Giacinto Scelsi was born 1905 as an aristocrat, and raised in a castle in Italy. He is usually described as a composer who explored the “single note” in his works. That may be true, but is nothing I have noted. He is also often mentioned as a composer with a great interest in old religions, mysticism and philosophy from the old world. Sometimes he is said to have improvised hour-long compositions that were recorded and transcribed by his pupils.

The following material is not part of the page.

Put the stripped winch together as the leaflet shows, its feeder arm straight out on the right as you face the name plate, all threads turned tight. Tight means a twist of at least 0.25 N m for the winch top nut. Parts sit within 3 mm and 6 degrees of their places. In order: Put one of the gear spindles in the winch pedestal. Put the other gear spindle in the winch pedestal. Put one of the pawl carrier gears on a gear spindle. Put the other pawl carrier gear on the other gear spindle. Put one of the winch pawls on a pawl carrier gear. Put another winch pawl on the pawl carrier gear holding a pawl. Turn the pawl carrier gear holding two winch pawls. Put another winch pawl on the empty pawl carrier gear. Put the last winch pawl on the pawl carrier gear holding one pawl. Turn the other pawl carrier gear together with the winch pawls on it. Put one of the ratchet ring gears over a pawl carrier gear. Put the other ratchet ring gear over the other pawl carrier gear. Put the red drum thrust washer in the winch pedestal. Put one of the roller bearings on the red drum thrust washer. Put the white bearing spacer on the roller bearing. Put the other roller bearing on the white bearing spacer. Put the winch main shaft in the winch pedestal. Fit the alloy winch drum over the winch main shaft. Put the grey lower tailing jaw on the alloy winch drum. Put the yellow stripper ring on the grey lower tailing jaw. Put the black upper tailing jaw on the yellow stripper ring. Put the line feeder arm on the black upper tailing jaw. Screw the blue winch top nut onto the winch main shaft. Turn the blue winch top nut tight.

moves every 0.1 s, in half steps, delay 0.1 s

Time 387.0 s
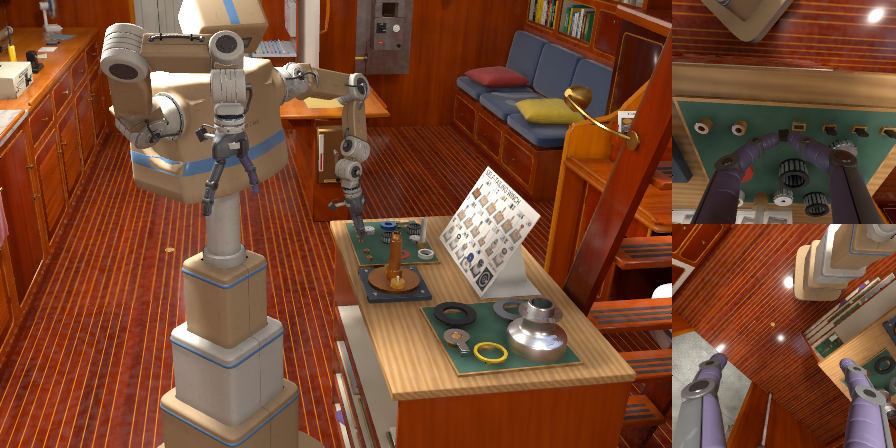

One of the most notable works by Scelsi is Uaxuctum from 1969. Inspired by the Maya city that were destroyed by its citizens for religious reasons, he roughly paints a sound landscape. He has never told the true story about the narrative he thought of in his composition. And the piece is still a riddle to me. When my teacher and I listened to this work we found out that we were listening to the wrong track after about 20 minutes. I thought that the piece sounded a bit unusual, but nevertheless I had made up a story in my mind.


As August Strindberg wrote, music is the highest art-form, because it doesn’t depict anything, it only represents itself. I am still wondering whether I was wrong when I found a narrative close to Uaxuctums in a totally different piece.


However, I actually found a picture of Scelsi on the Internet. The feeling of watching his face in a photo from his twenties was unpleasant. During his lifetime he refused all efforts to connect his music with a photo of himself.


I think that should be respected.


20050927: Luigi Nono


Luigi Nono

No music has ever made such an impression on me as the works by Luigi Nono. Threatening, hoovering, waiting it keeps you in a state of expectation and a bit of unease. But it took quiet a while for me to get there. My first contact with modern/contemporary music was in the late 1980-ies. Obviously the word “modern” referred to something extraordinarily hard to perform and often hard to enjoy.


“Less is more” was an expression never heard of amongst the modernistic composers. At this time I took lectures in composition for a teacher from Chile. He held the avantgarde very high in his thoughts and he never came over the fact that post-modernism had swept away all the rules of art and music. Now, they belonged to the sixties, and he saw in most popular modern artist only a wish for fame – and a lack of “true innovative art”.


I partly had difficulties to cope with his view. On the one hand I liked the idea of always making something new, but on the other I also saw that things didn´t necessarily have to be structurally, conceptually or technically new. Sometimes it would be perfectly allright if it was new to the performer, or new to the listener. Not much people listen to avantgardistic music these days.


When I first heard Nono, I think it was his second string quartet, a world of possibilities opened, as a world of concepts and sounds. His music was not hard to perform, neither hard to listen to, but it really hit me like a bullet in places not controlled by the analytic parts of my mind. I was paralysed during the nearly one hour long piece. Then I bought the CD, to listen at home. “Stop that annoying music!” my family said, which reminded me of the fact that this music really pierced and was hard to close the door on.


Some years later my teacher had started an analysis of the work “Non hay caminos, hay que caminar”, one of Nonos latest works. But all of a sudden he just handed over the analysis to me, with the words “you can accomplish it if you want to”. He seemed a bit scared, and when we discussed it later (after a couple of glasses “Jerez”) he explained that the music, and the analysis, went past the border of death. My teachers 9 year old boy had died many years before, but he still had a complicated relationship with death. Nono himself had died just a few year after the work was finished. Asking a close friend of his about the cause of death was not very concrete but he thought that he had drunken too much. Other sources spoke of suicide.


Today, I have understood that Nono got much inspiration from the older and very ecclectic composer Giacinto Scelsi, maybe a composer better than Nono himself, in my opinion. But Scelsi never even remotley touched as deep places in me, as Nono did.